Annual Record 2013

Page 16

In Trinity I focused on chemistry and biology. Neil Hamer and Brian Hartley sustained my interests brilliantly, each in their own way. Neil would review the University lectures, and as you might expect from a chemist, distill the content into some simple questions that would thoroughly test and expand our understanding. He would alternately help and gloat as we struggled to find the answer. If we did well he might offer us a sherry. Brian was very different. He would take a piece of biology, and as you might expect from a biologist, he would ferment it. He went from facts into fantasy, exhorting us one minute to think big and the next moment to keep our feet on the ground. To imagine but to be critical. And to design killer experiments. ‘That’s right lad, put a stake through its bloody heart.’

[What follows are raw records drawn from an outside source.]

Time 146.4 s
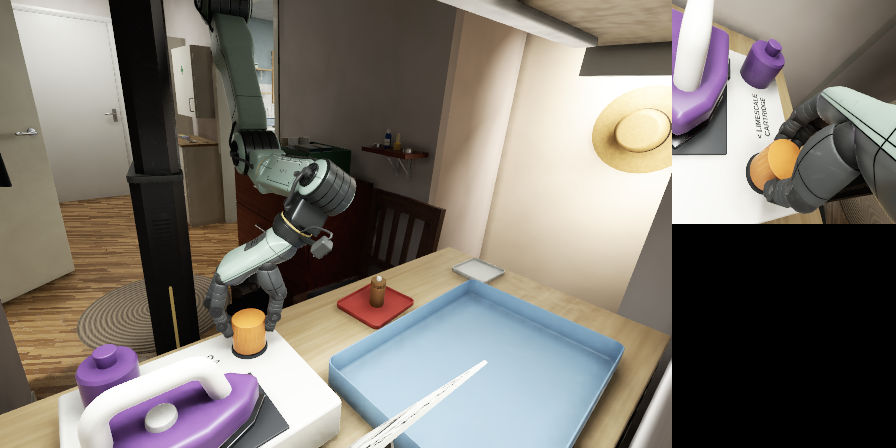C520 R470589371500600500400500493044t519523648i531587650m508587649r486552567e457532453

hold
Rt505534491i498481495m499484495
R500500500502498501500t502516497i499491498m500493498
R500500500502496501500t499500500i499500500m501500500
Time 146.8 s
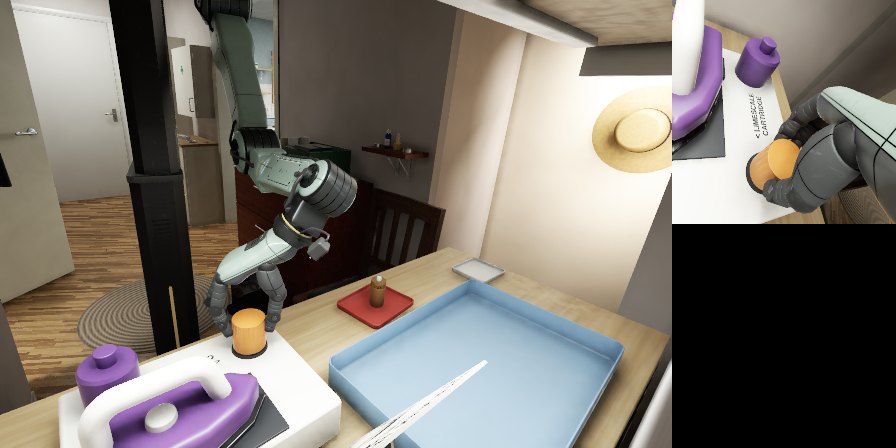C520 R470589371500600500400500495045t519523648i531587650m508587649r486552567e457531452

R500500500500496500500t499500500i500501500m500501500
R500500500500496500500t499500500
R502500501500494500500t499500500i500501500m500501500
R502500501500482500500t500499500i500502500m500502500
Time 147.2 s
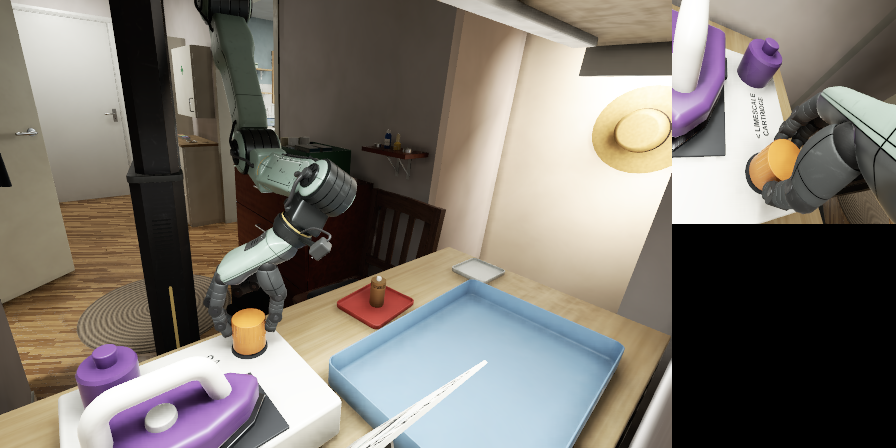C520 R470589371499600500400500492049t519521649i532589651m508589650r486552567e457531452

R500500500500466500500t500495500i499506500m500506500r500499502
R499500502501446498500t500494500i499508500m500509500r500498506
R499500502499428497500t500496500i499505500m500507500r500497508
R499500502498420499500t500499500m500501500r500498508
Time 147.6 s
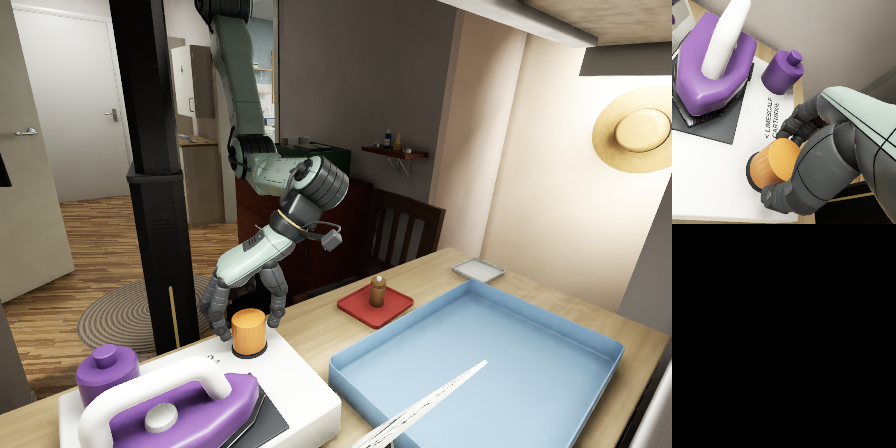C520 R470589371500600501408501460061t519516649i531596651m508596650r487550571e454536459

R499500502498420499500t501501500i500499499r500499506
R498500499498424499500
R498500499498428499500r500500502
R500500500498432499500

In my third year in Trinity I dithered between taking chemistry or biochemistry. My good friend Norman Blackwell, who is here tonight with his wife Brenda as my guests, opted for chemistry, which he found more exciting to study. In fact, I also found chemistry more exciting to study. However I knew that I wanted to do research, and I opted for biochemistry on the grounds that the research problems were more interesting. I quickly regretted this sophistry. I discovered that biochemistry as taught at the Part II level seemed to require prodigious feats of memory, rather than the exercise of those powers of reason or imagination that had been so well developed by Hamer and Hartley. Anyway, I got my come-uppance in the finals. I probably didn’t help myself. I went in to the oral examination in rowing kit, and when asked by the examiners about the paper, I launched into a critique of each question and then the entire course. For my pains I ended up with 2.ii, normally the kiss of death for a research career. However, Denis Marrian stepped in again, and got Trinity to underwrite PhD funding for me. Brian Hartley also offered me a place with him to do a PhD and persuaded the MRC to fund it.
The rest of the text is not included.